Because of that longer life expectancy, the group looked at long-term outcomes in the prospective Follow-Up of Transient Ischemic Attack and Stroke Patients and Unelucidated Risk Factor Evaluation (FUTURE) study.
It included 959 consecutive patients, ages 18 through 50, admitted to a single academic medical center for a first-ever transient ischemic attack (TIA, 262), ischemic stroke (606), or intracerebral hemorrhage (91) from 1980 through late 2010.
In the first 30 days after the event, the fatality rate was 0.4% for TIA, 3.6% for ischemic stroke, and 22% for hemorrhagic stroke, or 4.5% overall.
At 1 year, the cumulative mortality rate for 30-day survivors was 1.2% for TIA, 2.4% for ischemic stroke, and 2.9% for intracerebral hemorrhage.
The annual mortality risk after TIA didn't go up much, if any, over time, but the cumulative mortality of even these "mini-strokes" was substantial at 9.2% after 10 years and 24.9% after 20 years.
After ischemic stroke, the annual mortality risk remained fairly constant over the years, with a cumulative risk of 12.4% after 10 years and 26.8% after 20 years.
The smaller number of hemorrhagic stroke patients who survived to 30 days resulted in a more variable annual mortality risk ranging from less than 1% to nearly 3%.
But their long-term cumulative risk was lower than in the first 30 days, at 10.3% after 10 years and 13.7% after 20 years.

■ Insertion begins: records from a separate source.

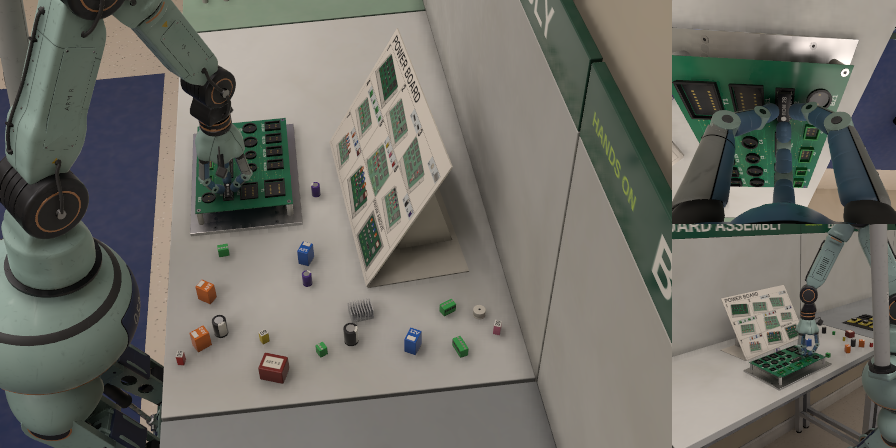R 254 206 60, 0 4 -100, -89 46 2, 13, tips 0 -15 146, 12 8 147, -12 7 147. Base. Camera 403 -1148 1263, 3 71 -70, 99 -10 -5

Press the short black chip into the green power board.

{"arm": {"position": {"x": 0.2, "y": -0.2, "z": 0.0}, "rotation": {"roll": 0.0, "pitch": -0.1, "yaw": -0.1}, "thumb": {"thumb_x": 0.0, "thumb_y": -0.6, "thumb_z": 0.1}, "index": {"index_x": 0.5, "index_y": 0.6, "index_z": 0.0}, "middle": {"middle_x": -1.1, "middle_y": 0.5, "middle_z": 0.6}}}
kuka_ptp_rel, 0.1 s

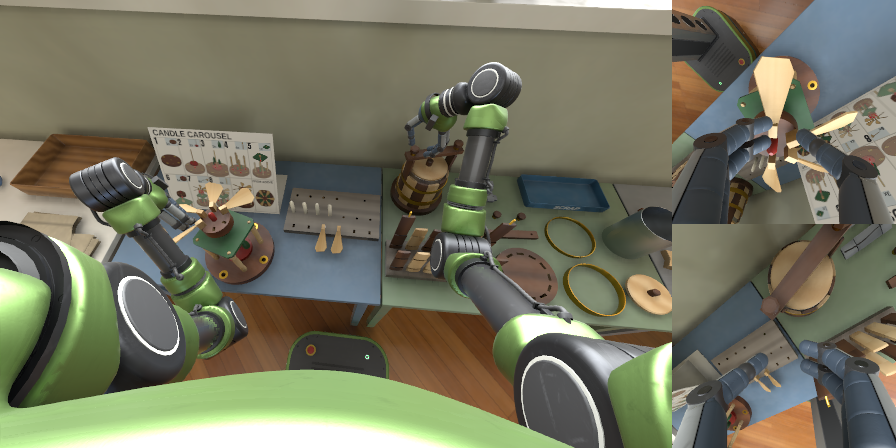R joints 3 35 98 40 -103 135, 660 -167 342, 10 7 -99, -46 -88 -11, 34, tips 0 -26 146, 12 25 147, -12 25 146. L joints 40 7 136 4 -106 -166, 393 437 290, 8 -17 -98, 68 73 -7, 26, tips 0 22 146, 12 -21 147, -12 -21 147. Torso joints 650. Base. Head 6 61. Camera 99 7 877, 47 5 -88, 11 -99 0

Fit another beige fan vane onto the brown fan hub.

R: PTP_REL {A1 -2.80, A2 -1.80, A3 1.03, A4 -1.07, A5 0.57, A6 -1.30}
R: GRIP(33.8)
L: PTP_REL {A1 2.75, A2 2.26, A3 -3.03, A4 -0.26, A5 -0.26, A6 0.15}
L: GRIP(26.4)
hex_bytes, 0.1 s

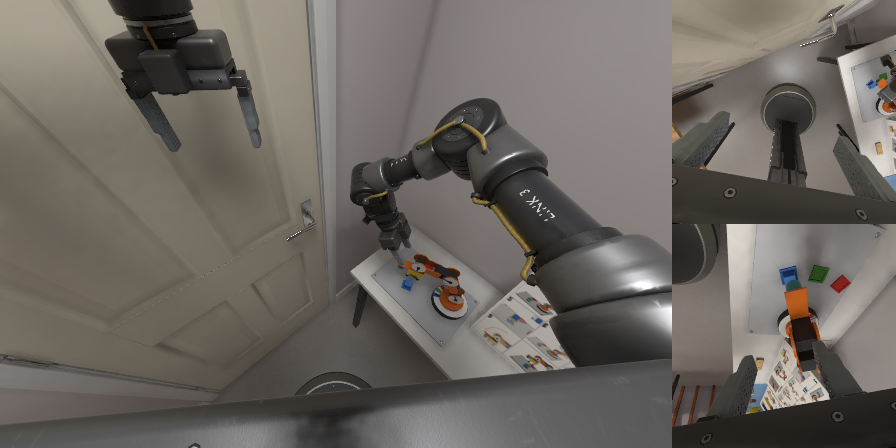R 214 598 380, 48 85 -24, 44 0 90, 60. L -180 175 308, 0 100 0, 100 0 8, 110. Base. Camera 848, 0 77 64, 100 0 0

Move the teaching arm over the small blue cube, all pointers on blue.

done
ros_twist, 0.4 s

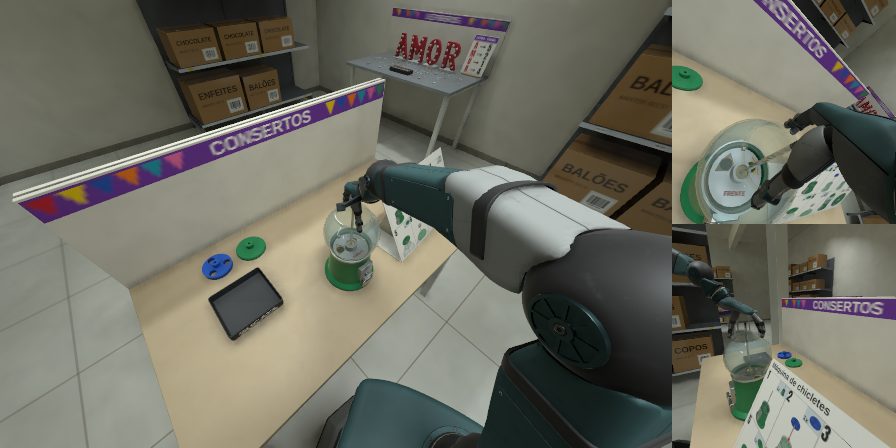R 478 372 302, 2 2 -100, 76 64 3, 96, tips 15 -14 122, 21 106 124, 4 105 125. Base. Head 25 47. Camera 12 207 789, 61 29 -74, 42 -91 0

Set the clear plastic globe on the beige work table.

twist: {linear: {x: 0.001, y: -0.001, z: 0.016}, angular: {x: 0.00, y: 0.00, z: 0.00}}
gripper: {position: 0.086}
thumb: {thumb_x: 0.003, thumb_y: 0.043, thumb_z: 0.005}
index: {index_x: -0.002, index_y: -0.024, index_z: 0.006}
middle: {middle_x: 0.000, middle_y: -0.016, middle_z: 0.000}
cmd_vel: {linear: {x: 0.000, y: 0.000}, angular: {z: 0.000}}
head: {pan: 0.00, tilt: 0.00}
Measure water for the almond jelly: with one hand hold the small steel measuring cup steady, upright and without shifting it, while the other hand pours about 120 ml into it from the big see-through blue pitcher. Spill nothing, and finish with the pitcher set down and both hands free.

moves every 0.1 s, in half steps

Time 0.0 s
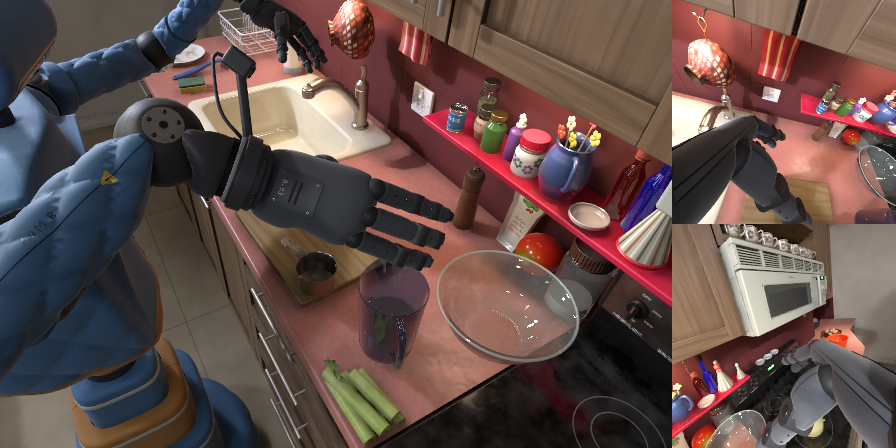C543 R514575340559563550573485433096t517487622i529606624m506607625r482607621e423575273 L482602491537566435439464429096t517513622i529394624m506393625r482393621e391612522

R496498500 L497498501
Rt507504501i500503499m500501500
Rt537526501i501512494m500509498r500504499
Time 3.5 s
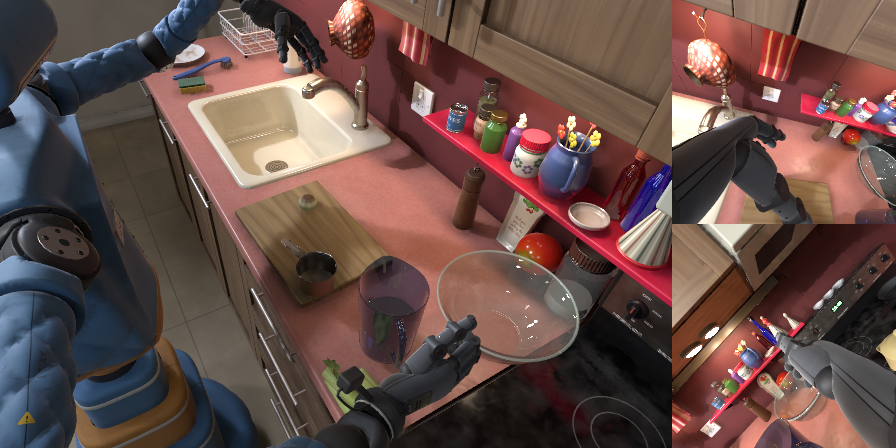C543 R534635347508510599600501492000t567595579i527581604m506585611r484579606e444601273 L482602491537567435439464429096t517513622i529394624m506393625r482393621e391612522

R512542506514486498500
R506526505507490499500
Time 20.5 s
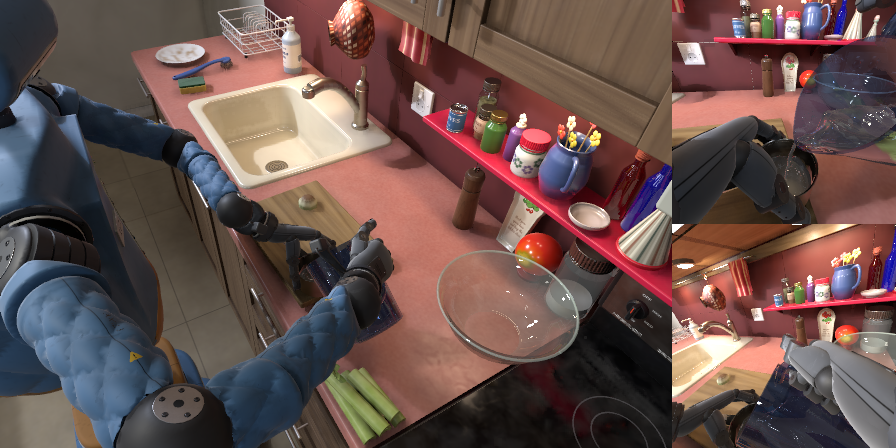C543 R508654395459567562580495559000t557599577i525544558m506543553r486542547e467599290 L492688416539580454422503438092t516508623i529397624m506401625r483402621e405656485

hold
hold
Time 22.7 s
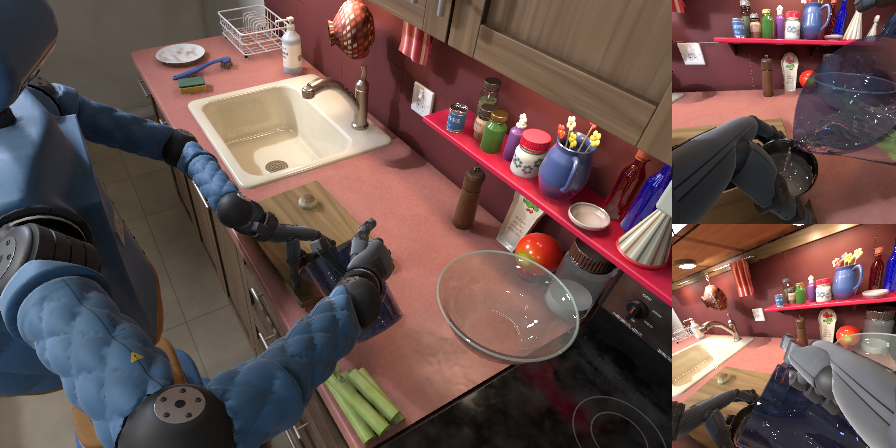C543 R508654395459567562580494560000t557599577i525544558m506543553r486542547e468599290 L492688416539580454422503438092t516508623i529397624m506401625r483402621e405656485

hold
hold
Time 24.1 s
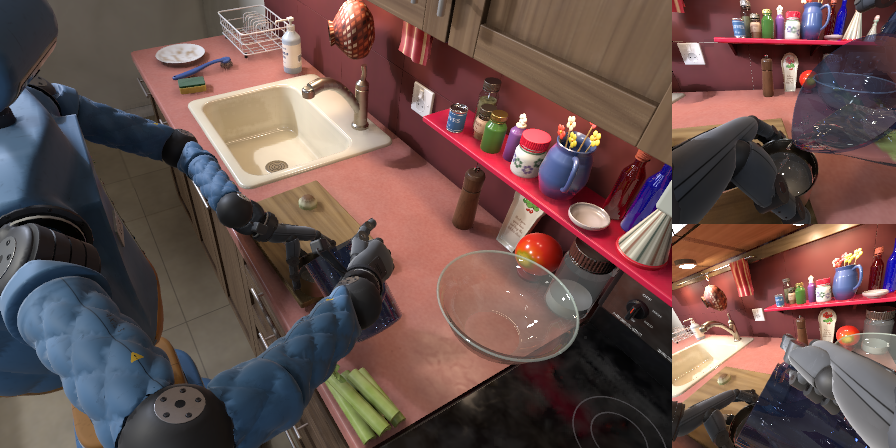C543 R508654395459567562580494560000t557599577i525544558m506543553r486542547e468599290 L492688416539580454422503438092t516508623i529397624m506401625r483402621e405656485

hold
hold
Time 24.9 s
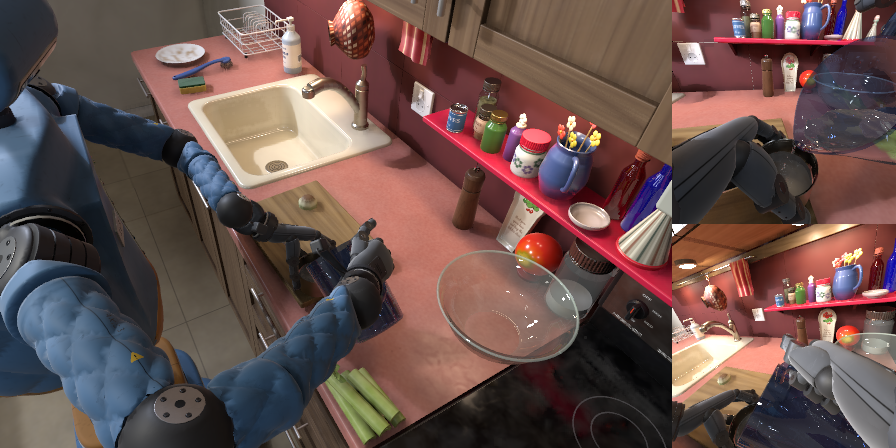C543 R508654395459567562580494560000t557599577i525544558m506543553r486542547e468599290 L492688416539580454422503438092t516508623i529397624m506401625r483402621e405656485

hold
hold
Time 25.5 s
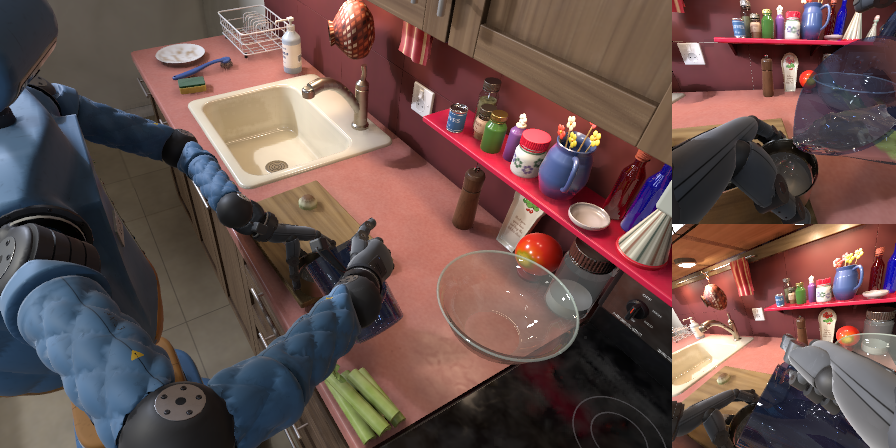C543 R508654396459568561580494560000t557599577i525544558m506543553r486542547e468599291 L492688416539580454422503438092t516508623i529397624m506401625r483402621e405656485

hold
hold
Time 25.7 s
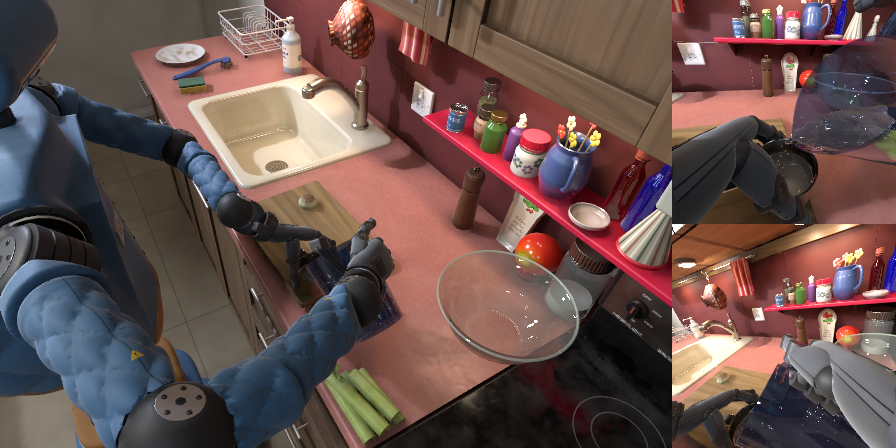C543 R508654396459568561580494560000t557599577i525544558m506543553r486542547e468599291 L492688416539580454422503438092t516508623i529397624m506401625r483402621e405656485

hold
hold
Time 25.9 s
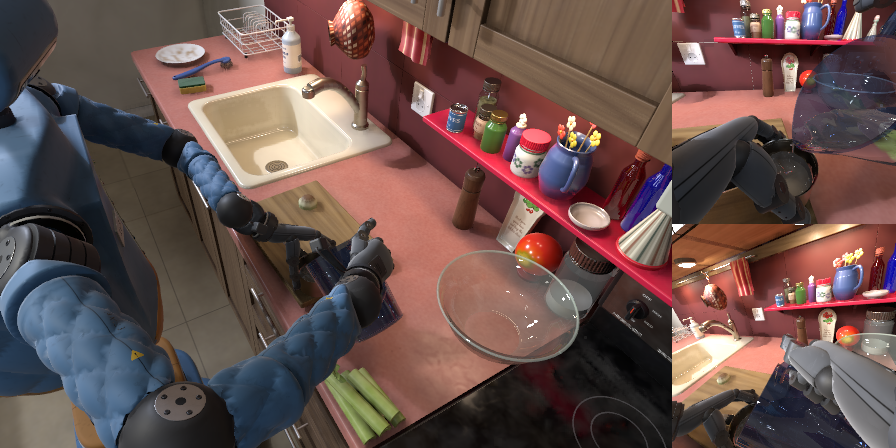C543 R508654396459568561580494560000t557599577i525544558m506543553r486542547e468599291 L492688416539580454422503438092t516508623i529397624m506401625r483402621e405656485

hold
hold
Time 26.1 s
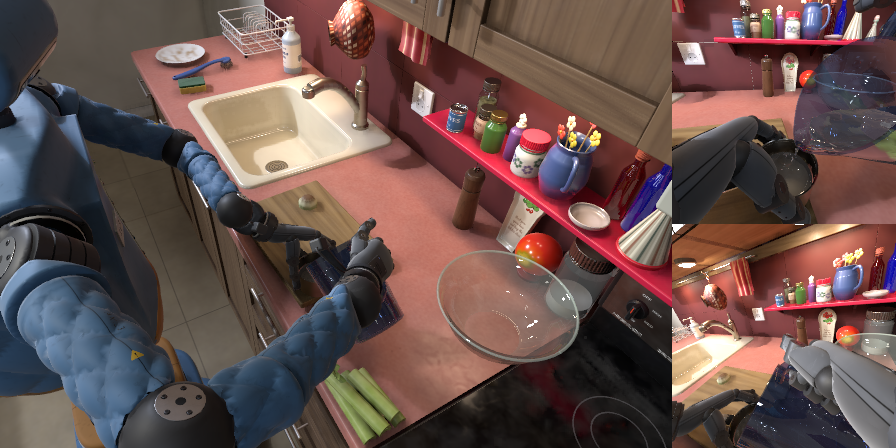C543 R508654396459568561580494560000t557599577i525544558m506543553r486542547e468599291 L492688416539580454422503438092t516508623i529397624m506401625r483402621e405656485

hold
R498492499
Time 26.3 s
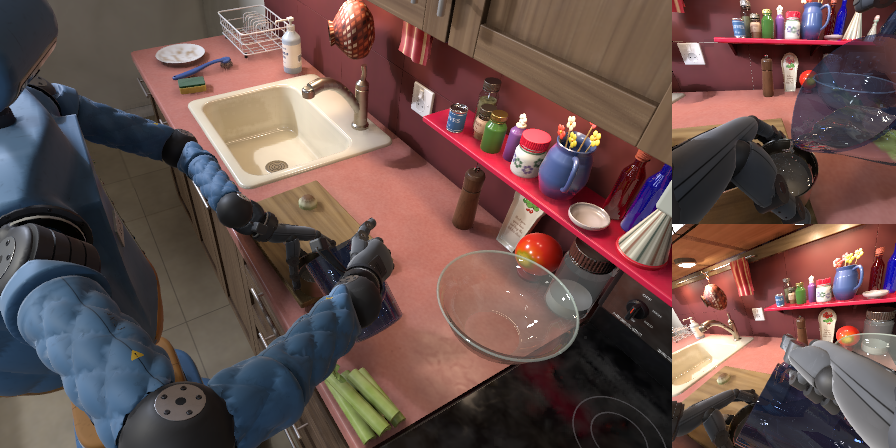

The mortality risk over the entire follow-up period compared with an age-, sex-, and year-matched cohort from the no-stroke general population in the Netherlands was consistently elevated after ischemic stroke (26.8% versus 7.6%), though only significantly higher after 10 years post TIA (24.9% versus 8.5%).
Confidence intervals for long-term mortality after intracerebral hemorrhage overlapped with expected rate for the general population.
Introduction of thrombolytic therapy toward the end of the study period didn't appear to impact later mortality risks.